Association between advanced age and vascular disease in different arterial territories: a population database of over 3.6 million subjects.

OBJECTIVES This study sought to determine the relationship between vascular disease in different arterial territories and advanced age. BACKGROUND Vascular disease in the peripheral circulation is associated with significant morbidity and mortality. There is little data to assess the prevalence of different phenotypes of vascular disease in the very elderly.
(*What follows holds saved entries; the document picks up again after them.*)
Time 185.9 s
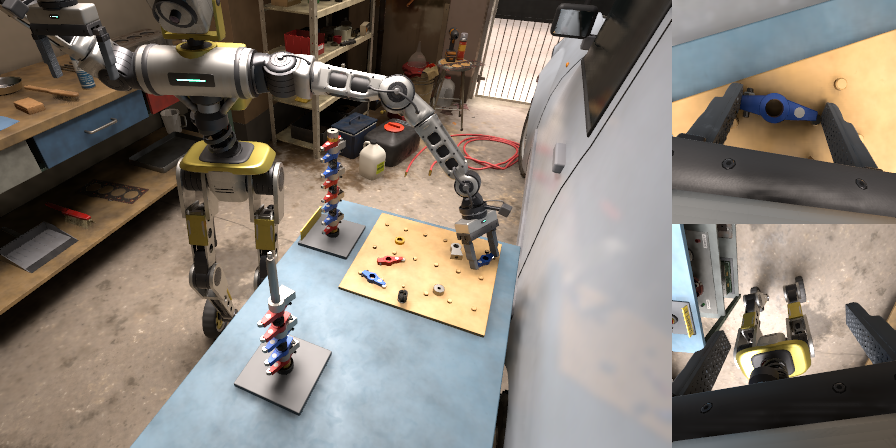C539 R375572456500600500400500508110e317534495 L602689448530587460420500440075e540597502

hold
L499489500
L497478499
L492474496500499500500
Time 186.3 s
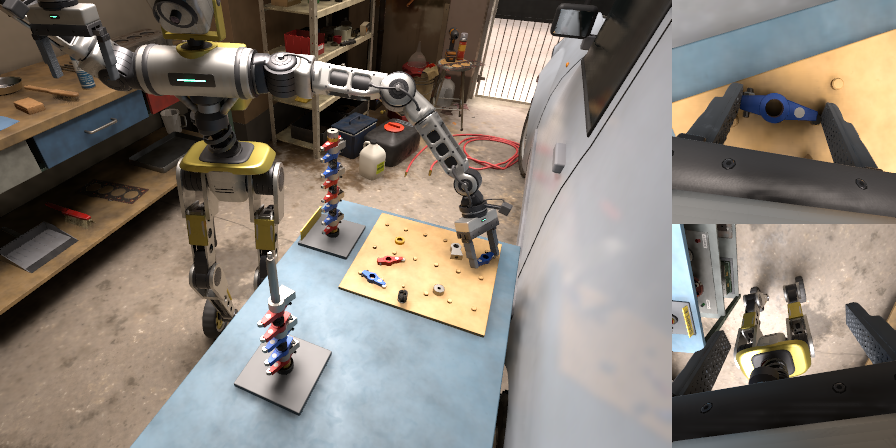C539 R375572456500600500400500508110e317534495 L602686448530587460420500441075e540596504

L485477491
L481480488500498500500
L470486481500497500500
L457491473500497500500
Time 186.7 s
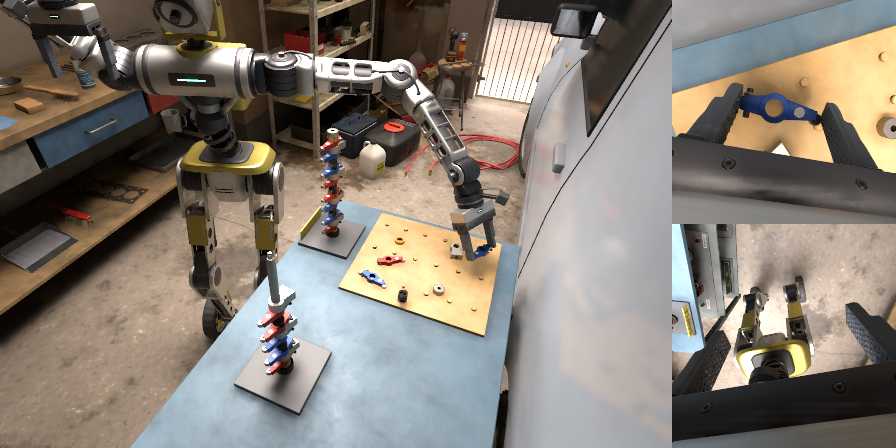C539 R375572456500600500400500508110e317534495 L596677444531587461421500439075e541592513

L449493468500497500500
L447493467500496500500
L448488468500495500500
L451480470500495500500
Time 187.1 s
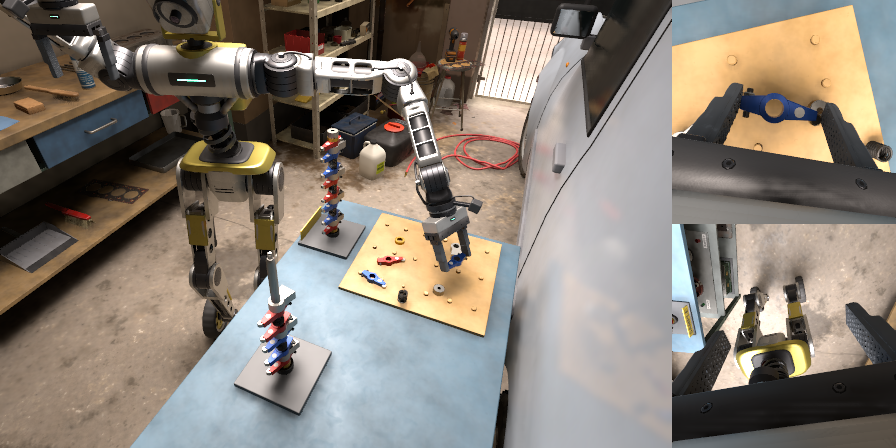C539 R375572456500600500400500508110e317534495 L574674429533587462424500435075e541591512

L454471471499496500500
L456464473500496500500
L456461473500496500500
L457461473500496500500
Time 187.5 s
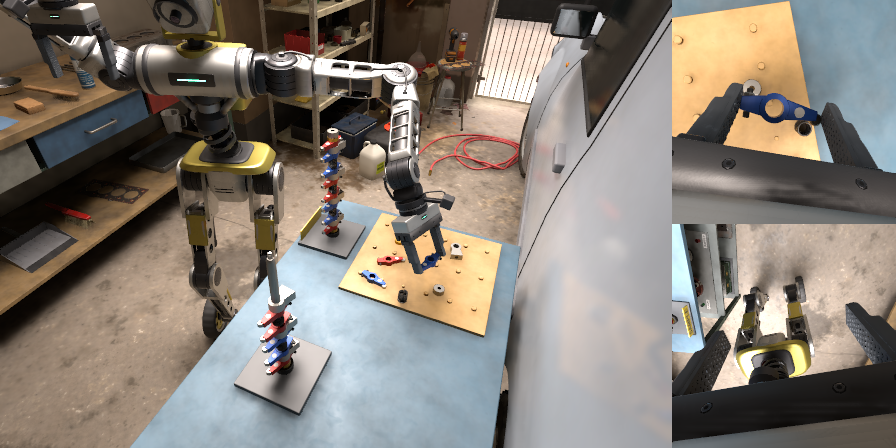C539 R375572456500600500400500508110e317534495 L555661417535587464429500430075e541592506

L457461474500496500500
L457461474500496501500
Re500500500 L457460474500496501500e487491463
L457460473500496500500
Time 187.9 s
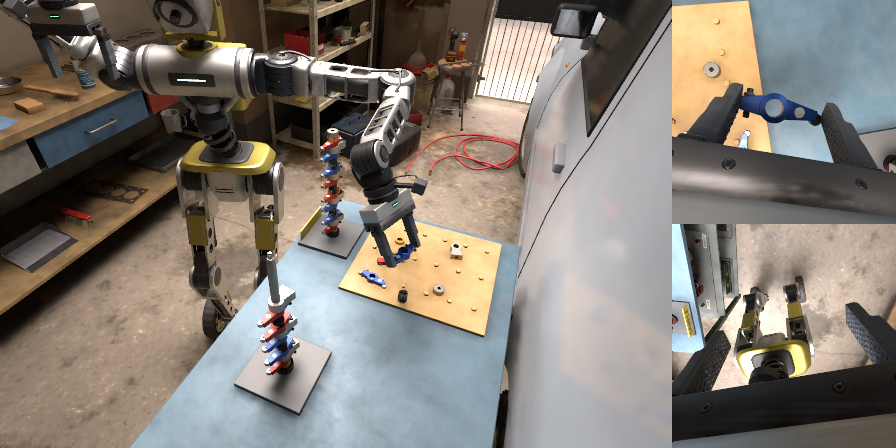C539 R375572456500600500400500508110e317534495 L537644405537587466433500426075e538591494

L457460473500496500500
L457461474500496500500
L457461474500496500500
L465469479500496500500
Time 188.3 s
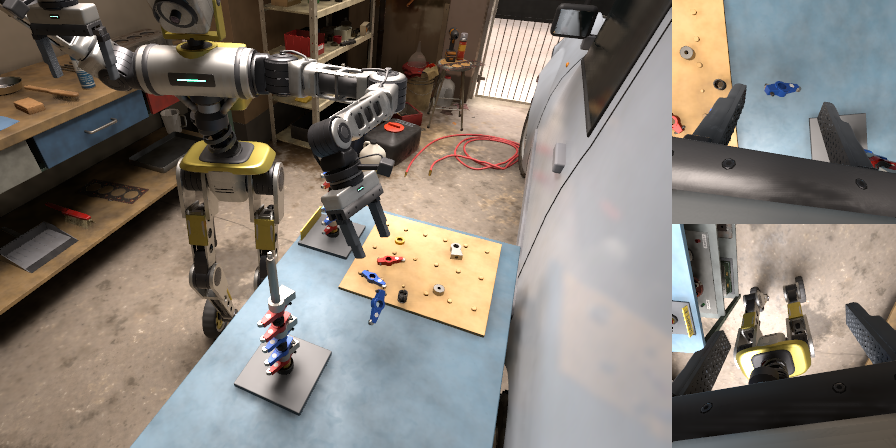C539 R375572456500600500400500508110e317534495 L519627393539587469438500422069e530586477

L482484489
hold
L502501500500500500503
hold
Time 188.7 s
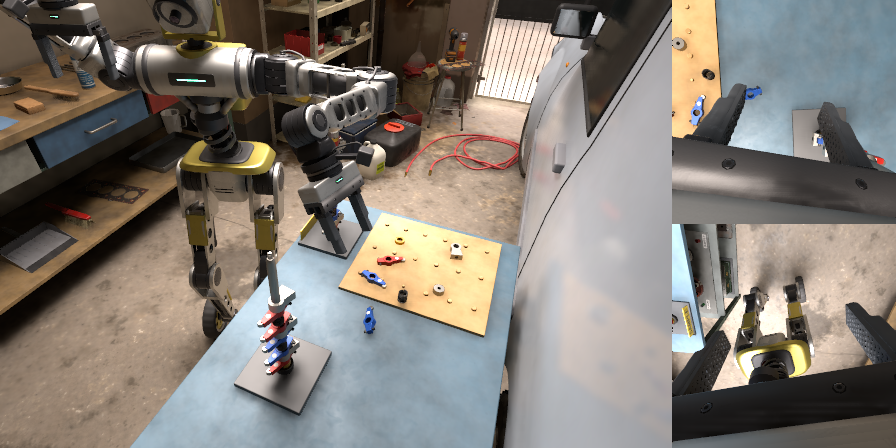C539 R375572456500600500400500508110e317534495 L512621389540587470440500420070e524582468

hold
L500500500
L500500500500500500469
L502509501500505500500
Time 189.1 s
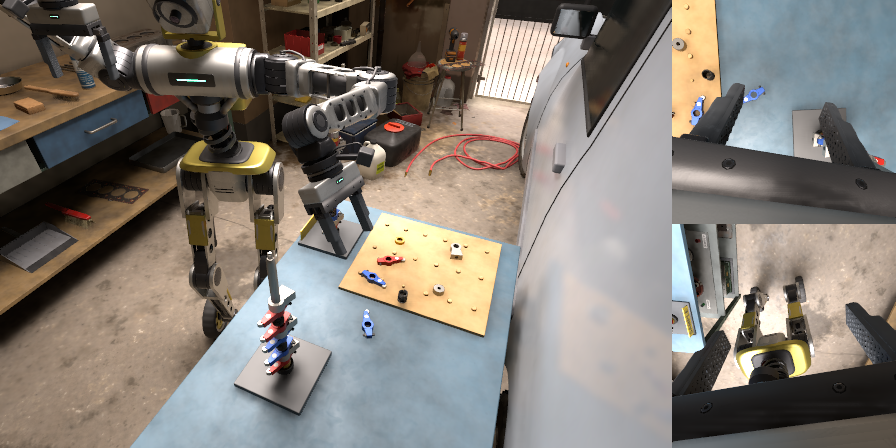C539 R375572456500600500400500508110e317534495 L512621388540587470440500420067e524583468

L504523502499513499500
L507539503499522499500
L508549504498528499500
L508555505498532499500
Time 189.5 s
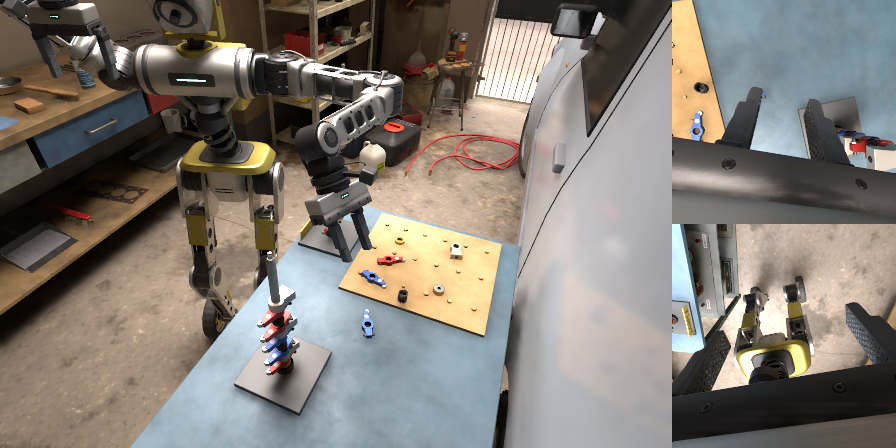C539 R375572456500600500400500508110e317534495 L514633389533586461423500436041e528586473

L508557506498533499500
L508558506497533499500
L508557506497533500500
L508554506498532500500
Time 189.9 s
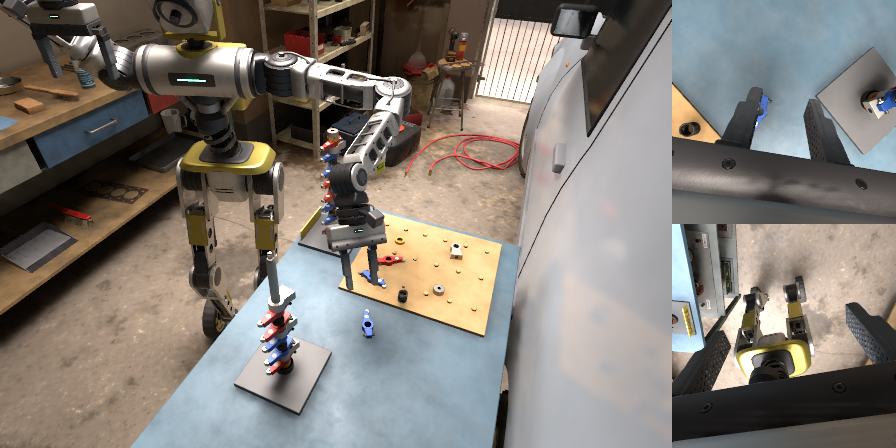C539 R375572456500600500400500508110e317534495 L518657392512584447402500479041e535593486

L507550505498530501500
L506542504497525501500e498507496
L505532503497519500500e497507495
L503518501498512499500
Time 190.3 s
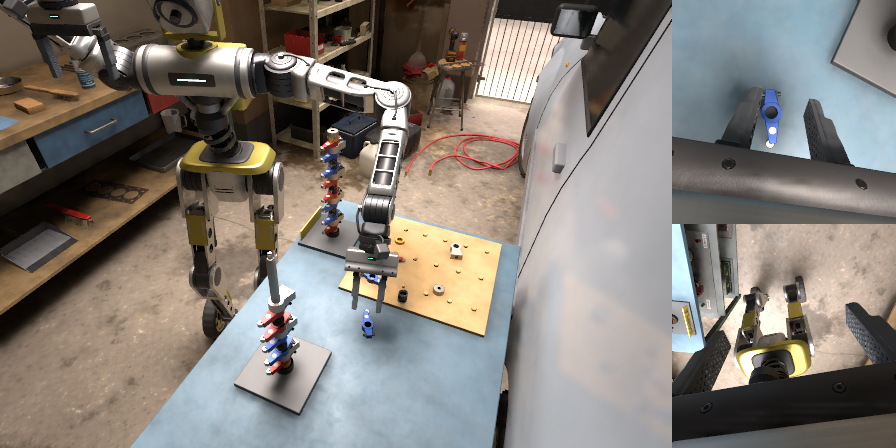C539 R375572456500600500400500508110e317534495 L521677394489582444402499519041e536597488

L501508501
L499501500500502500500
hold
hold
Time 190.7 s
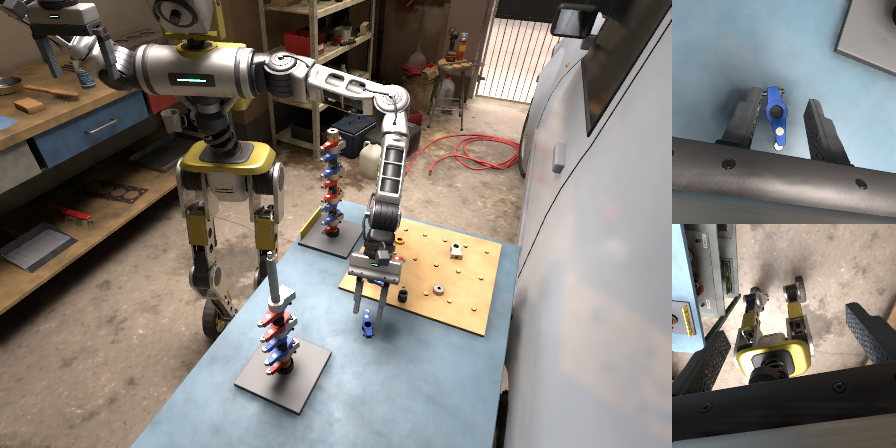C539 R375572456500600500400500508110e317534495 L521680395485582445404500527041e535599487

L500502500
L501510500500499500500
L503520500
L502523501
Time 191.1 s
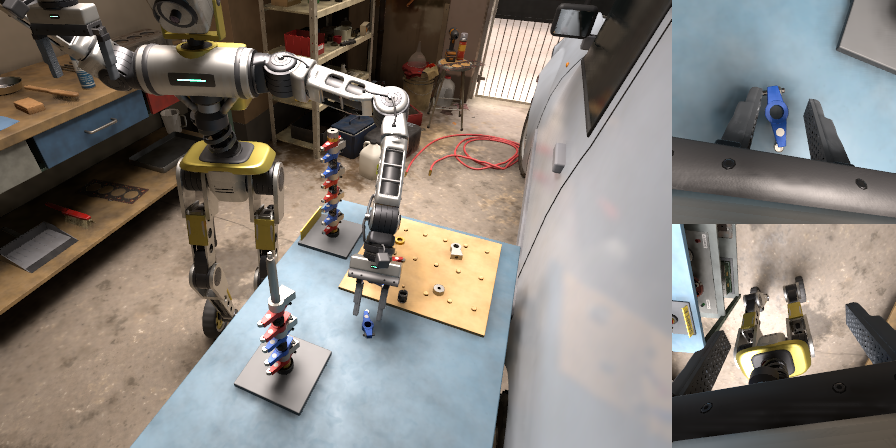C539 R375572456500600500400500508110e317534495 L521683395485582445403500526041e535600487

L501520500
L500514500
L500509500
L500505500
METHODS Over 3.6 million self-referred participants from 2003 to 2008 who completed a medical and lifestyle questionnaire in the United States were evaluated by screening ankle brachial indices <0.9 for peripheral artery disease (PAD), and ultrasound imaging for carotid artery stenosis (CAS) >50% and abdominal aortic aneurysm (AAA) >3 cm. Participants were stratified by decade of life. Multivariate logistic regression analysis was used to estimate odds of disease in different age categories. RESULTS Overall, the prevalence of PAD, CAS, and AAA, was 3.7%, 3.9%, and 0.9%, respectively. Prevalence of any vascular disease increased with age (40 to 50 years: 2%, 51 to 60 years: 3.5%, 61 to 70 years: 7.1%, 71 to 80 years: 13.0%, 81 to 90 years: 22.3%, 91 to 100 years: 32.5%; p < 0.0001). Prevalence of disease in each vascular territory increased with age. After adjustment for sex, race/ethnicity, body mass index, family history of cardiovascular disease, smoking, diabetes, hypertension, hypercholesterolemia, and exercise, the odds of PAD (odds ratio [OR]: 2.14; 95% confidence interval [CI]: 2.12 to 2.15), CAS (OR: 1.80; 95% CI: 1.79 to 1.81), and AAA (OR: 2.33; 95% CI: 2.30 to 2.36) increased with every decade of life. CONCLUSIONS There is a dramatic increase in the prevalence of PAD, CAS, and AAA with advanced age. More than 20% and 30% of octogenarians and nonagenarians, respectively, have vascular disease in at least 1 arterial territory.